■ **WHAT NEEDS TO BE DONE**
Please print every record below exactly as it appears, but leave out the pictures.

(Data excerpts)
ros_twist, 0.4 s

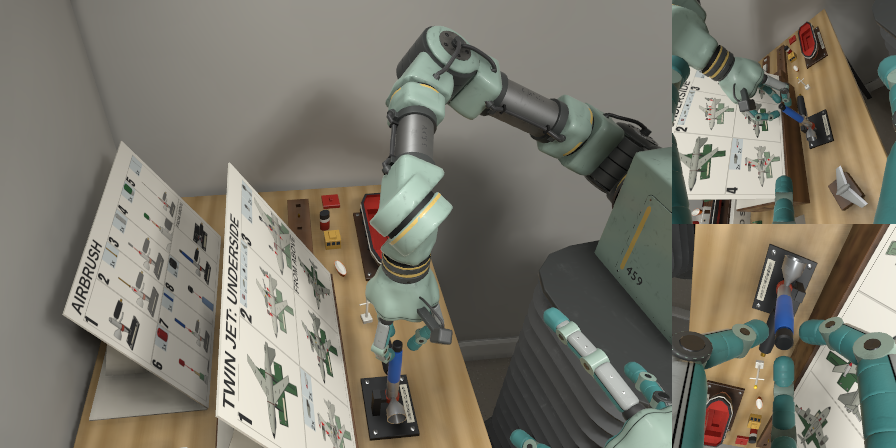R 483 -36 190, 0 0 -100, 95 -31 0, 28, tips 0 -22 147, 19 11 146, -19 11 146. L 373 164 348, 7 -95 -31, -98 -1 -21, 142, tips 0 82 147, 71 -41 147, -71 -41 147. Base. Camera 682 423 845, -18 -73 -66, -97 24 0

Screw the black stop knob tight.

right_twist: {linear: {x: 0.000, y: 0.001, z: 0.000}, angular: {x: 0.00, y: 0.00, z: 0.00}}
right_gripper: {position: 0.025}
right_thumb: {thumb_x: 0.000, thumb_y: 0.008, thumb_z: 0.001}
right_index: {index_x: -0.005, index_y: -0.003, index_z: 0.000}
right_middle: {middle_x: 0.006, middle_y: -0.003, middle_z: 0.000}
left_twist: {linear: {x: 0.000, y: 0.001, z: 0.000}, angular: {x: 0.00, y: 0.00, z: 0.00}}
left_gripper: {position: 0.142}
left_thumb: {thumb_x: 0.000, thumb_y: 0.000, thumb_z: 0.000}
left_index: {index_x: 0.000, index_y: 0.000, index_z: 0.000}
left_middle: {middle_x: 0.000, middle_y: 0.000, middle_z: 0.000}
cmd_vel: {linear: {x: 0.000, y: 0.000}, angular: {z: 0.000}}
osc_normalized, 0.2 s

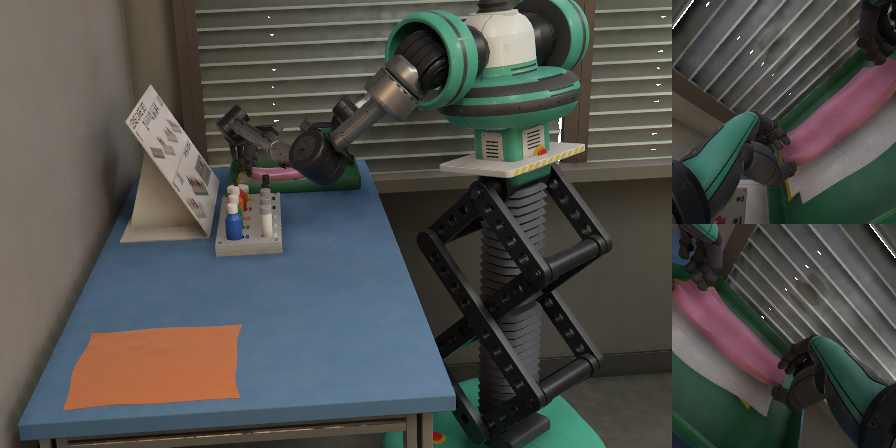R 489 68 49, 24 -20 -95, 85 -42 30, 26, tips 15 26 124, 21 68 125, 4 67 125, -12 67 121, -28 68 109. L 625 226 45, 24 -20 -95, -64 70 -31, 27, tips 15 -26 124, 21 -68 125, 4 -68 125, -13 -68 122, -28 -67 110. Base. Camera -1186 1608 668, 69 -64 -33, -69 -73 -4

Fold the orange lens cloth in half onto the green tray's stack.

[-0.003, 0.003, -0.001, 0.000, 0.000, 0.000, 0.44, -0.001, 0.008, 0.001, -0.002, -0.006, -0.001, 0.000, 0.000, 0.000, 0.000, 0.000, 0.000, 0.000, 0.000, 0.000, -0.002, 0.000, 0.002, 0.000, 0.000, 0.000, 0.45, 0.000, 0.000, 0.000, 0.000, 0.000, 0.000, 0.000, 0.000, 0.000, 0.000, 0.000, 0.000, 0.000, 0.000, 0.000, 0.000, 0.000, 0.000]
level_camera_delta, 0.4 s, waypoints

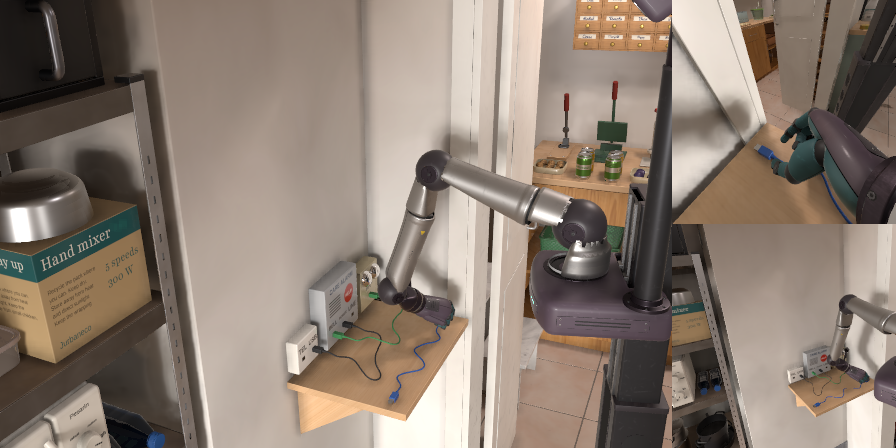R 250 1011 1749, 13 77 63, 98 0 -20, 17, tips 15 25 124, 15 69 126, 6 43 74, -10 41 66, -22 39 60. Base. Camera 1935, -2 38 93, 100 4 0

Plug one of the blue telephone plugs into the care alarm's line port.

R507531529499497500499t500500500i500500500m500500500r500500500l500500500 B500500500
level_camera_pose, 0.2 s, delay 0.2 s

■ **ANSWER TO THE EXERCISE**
ros_twist, 0.4 s

R 483 -36 190, 0 0 -100, 95 -31 0, 28, tips 0 -22 147, 19 11 146, -19 11 146. L 373 164 348, 7 -95 -31, -98 -1 -21, 142, tips 0 82 147, 71 -41 147, -71 -41 147. Base. Camera 682 423 845, -18 -73 -66, -97 24 0

Screw the black stop knob tight.

right_twist: {linear: {x: 0.000, y: 0.001, z: 0.000}, angular: {x: 0.00, y: 0.00, z: 0.00}}
right_gripper: {position: 0.025}
right_thumb: {thumb_x: 0.000, thumb_y: 0.008, thumb_z: 0.001}
right_index: {index_x: -0.005, index_y: -0.003, index_z: 0.000}
right_middle: {middle_x: 0.006, middle_y: -0.003, middle_z: 0.000}
left_twist: {linear: {x: 0.000, y: 0.001, z: 0.000}, angular: {x: 0.00, y: 0.00, z: 0.00}}
left_gripper: {position: 0.142}
left_thumb: {thumb_x: 0.000, thumb_y: 0.000, thumb_z: 0.000}
left_index: {index_x: 0.000, index_y: 0.000, index_z: 0.000}
left_middle: {middle_x: 0.000, middle_y: 0.000, middle_z: 0.000}
cmd_vel: {linear: {x: 0.000, y: 0.000}, angular: {z: 0.000}}
osc_normalized, 0.2 s

R 489 68 49, 24 -20 -95, 85 -42 30, 26, tips 15 26 124, 21 68 125, 4 67 125, -12 67 121, -28 68 109. L 625 226 45, 24 -20 -95, -64 70 -31, 27, tips 15 -26 124, 21 -68 125, 4 -68 125, -13 -68 122, -28 -67 110. Base. Camera -1186 1608 668, 69 -64 -33, -69 -73 -4

Fold the orange lens cloth in half onto the green tray's stack.

[-0.003, 0.003, -0.001, 0.000, 0.000, 0.000, 0.44, -0.001, 0.008, 0.001, -0.002, -0.006, -0.001, 0.000, 0.000, 0.000, 0.000, 0.000, 0.000, 0.000, 0.000, 0.000, -0.002, 0.000, 0.002, 0.000, 0.000, 0.000, 0.45, 0.000, 0.000, 0.000, 0.000, 0.000, 0.000, 0.000, 0.000, 0.000, 0.000, 0.000, 0.000, 0.000, 0.000, 0.000, 0.000, 0.000, 0.000]
level_camera_delta, 0.4 s, waypoints

R 250 1011 1749, 13 77 63, 98 0 -20, 17, tips 15 25 124, 15 69 126, 6 43 74, -10 41 66, -22 39 60. Base. Camera 1935, -2 38 93, 100 4 0

Plug one of the blue telephone plugs into the care alarm's line port.

R507531529499497500499t500500500i500500500m500500500r500500500l500500500 B500500500
level_camera_pose, 0.2 s, delay 0.2 s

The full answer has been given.